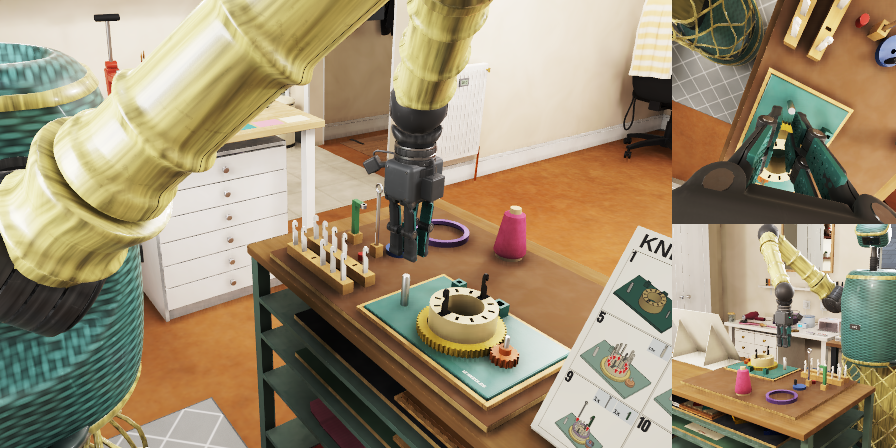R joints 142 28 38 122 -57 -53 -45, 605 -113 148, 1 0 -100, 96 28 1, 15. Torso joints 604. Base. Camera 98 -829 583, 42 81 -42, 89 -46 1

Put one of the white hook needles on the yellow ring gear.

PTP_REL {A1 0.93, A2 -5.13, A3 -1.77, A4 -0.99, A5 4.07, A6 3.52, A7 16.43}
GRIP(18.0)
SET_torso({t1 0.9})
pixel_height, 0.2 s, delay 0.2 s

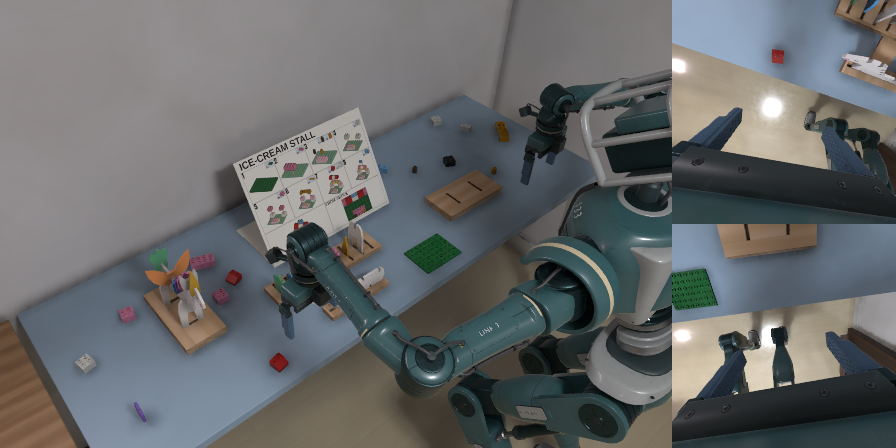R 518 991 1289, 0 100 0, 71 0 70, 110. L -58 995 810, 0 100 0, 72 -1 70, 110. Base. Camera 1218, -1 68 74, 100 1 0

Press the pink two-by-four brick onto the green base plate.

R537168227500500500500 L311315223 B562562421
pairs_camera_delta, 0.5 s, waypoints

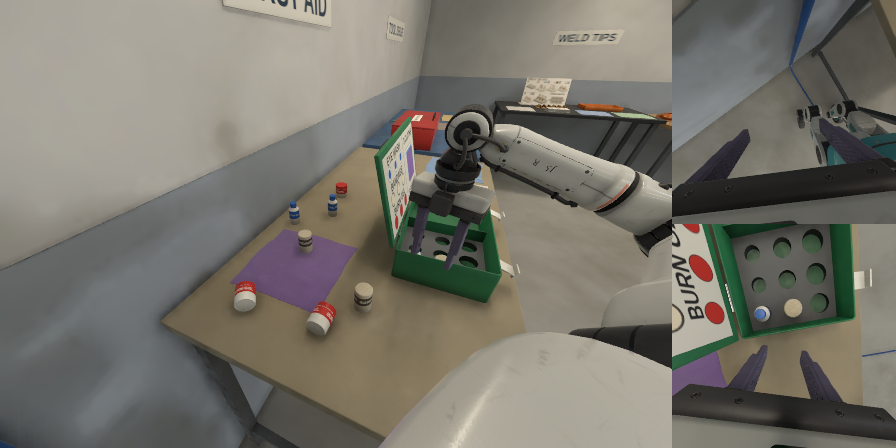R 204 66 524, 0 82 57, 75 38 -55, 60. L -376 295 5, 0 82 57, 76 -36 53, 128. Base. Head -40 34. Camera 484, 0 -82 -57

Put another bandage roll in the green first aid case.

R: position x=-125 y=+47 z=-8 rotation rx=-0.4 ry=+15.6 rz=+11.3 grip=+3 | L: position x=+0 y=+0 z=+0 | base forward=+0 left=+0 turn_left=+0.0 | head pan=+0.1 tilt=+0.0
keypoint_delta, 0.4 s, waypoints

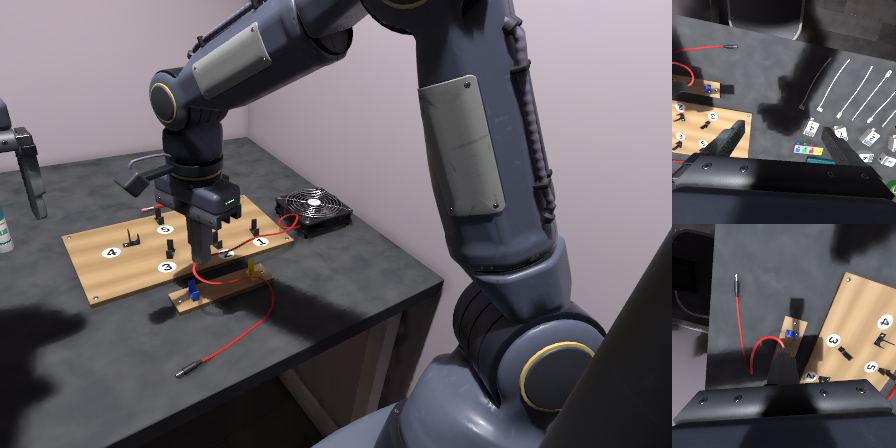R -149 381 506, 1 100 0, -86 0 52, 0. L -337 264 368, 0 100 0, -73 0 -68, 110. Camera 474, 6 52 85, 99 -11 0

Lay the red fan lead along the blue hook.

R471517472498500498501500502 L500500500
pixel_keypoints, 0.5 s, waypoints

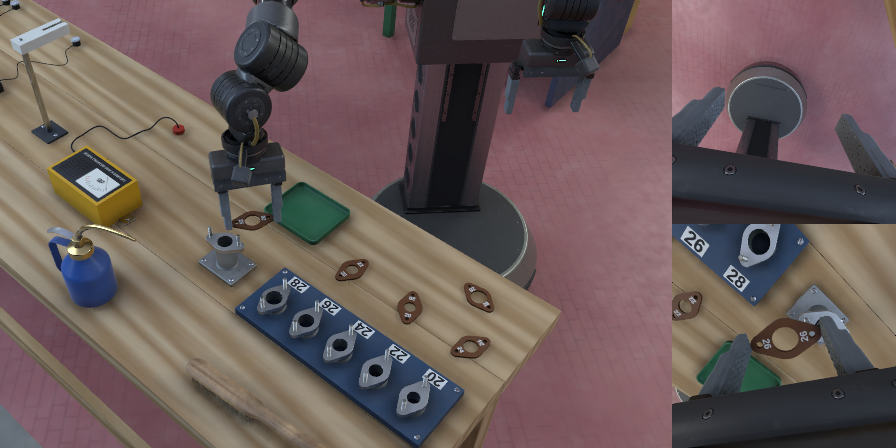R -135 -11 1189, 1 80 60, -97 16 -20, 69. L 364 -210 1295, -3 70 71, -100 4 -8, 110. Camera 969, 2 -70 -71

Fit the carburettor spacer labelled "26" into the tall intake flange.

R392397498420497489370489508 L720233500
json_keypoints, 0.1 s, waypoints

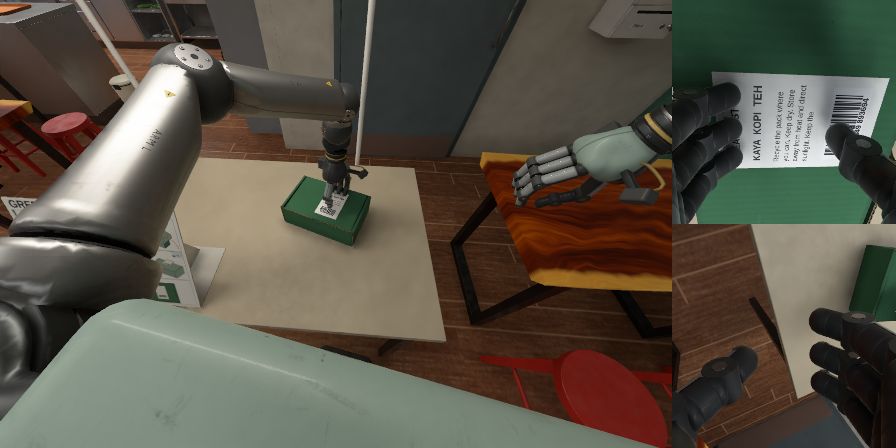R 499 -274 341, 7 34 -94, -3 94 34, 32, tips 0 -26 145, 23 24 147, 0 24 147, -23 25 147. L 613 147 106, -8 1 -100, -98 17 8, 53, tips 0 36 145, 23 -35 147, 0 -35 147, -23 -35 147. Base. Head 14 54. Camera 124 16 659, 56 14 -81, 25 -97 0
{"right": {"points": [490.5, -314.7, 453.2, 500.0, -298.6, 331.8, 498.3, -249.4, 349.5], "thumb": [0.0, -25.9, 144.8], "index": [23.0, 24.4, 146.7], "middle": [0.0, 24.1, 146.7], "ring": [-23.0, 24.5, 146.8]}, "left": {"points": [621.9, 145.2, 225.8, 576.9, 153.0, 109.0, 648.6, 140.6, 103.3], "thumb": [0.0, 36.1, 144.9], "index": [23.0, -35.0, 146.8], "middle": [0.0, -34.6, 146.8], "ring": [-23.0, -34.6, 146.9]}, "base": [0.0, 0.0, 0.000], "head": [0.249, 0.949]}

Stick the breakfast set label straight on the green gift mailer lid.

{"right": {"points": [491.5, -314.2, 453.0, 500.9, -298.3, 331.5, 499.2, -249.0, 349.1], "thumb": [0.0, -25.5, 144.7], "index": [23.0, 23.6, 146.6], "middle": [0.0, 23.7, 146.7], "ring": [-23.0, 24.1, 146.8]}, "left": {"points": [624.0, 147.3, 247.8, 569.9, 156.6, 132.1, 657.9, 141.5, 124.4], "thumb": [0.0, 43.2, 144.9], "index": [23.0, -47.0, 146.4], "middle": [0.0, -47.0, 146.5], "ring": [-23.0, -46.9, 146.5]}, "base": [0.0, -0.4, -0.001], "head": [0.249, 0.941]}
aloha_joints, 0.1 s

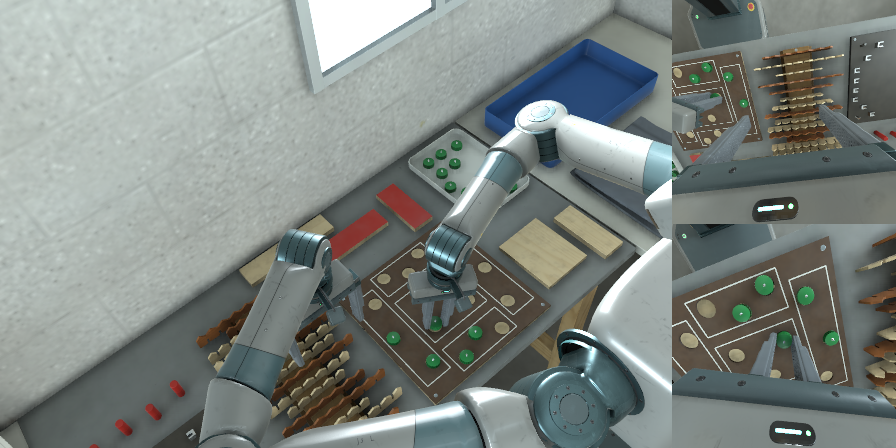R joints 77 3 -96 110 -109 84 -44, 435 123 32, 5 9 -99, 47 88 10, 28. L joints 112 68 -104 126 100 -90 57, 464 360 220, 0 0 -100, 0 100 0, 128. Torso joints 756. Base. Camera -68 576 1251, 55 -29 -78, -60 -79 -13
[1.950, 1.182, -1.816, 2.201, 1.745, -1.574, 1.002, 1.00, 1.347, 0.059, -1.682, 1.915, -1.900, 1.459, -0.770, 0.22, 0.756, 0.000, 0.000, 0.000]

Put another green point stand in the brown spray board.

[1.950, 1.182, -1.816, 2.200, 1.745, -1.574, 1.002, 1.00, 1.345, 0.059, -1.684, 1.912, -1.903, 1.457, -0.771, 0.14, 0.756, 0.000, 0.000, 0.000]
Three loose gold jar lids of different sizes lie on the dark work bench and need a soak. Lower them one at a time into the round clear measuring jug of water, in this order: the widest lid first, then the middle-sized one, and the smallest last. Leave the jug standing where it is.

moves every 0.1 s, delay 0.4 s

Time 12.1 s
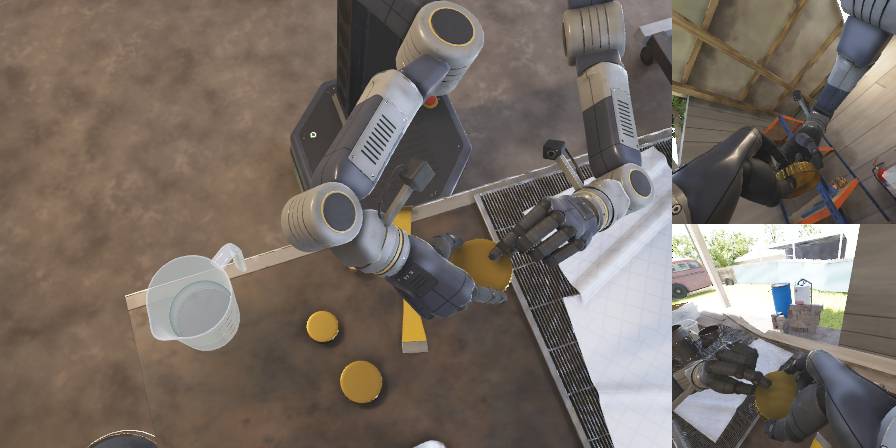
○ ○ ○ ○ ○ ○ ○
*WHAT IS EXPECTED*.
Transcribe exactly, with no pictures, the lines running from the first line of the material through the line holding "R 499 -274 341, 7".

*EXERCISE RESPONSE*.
R joints 142 28 38 122 -57 -53 -45, 605 -113 148, 1 0 -100, 96 28 1, 15. Torso joints 604. Base. Camera 98 -829 583, 42 81 -42, 89 -46 1

Put one of the white hook needles on the yellow ring gear.

PTP_REL {A1 0.93, A2 -5.13, A3 -1.77, A4 -0.99, A5 4.07, A6 3.52, A7 16.43}
GRIP(18.0)
SET_torso({t1 0.9})
pixel_height, 0.2 s, delay 0.2 s

R 518 991 1289, 0 100 0, 71 0 70, 110. L -58 995 810, 0 100 0, 72 -1 70, 110. Base. Camera 1218, -1 68 74, 100 1 0

Press the pink two-by-four brick onto the green base plate.

R537168227500500500500 L311315223 B562562421
pairs_camera_delta, 0.5 s, waypoints

R 204 66 524, 0 82 57, 75 38 -55, 60. L -376 295 5, 0 82 57, 76 -36 53, 128. Base. Head -40 34. Camera 484, 0 -82 -57

Put another bandage roll in the green first aid case.

R: position x=-125 y=+47 z=-8 rotation rx=-0.4 ry=+15.6 rz=+11.3 grip=+3 | L: position x=+0 y=+0 z=+0 | base forward=+0 left=+0 turn_left=+0.0 | head pan=+0.1 tilt=+0.0
keypoint_delta, 0.4 s, waypoints

R -149 381 506, 1 100 0, -86 0 52, 0. L -337 264 368, 0 100 0, -73 0 -68, 110. Camera 474, 6 52 85, 99 -11 0

Lay the red fan lead along the blue hook.

R471517472498500498501500502 L500500500
pixel_keypoints, 0.5 s, waypoints

R -135 -11 1189, 1 80 60, -97 16 -20, 69. L 364 -210 1295, -3 70 71, -100 4 -8, 110. Camera 969, 2 -70 -71

Fit the carburettor spacer labelled "26" into the tall intake flange.

R392397498420497489370489508 L720233500
json_keypoints, 0.1 s, waypoints

R 499 -274 341, 7 34 -94, -3 94 34, 32, tips 0 -26 145, 23 24 147, 0 24 147, -23 25 147. L 613 147 106, -8 1 -100, -98 17 8, 53, tips 0 36 145, 23 -35 147, 0 -35 147, -23 -35 147. Base. Head 14 54. Camera 124 16 659, 56 14 -81, 25 -97 0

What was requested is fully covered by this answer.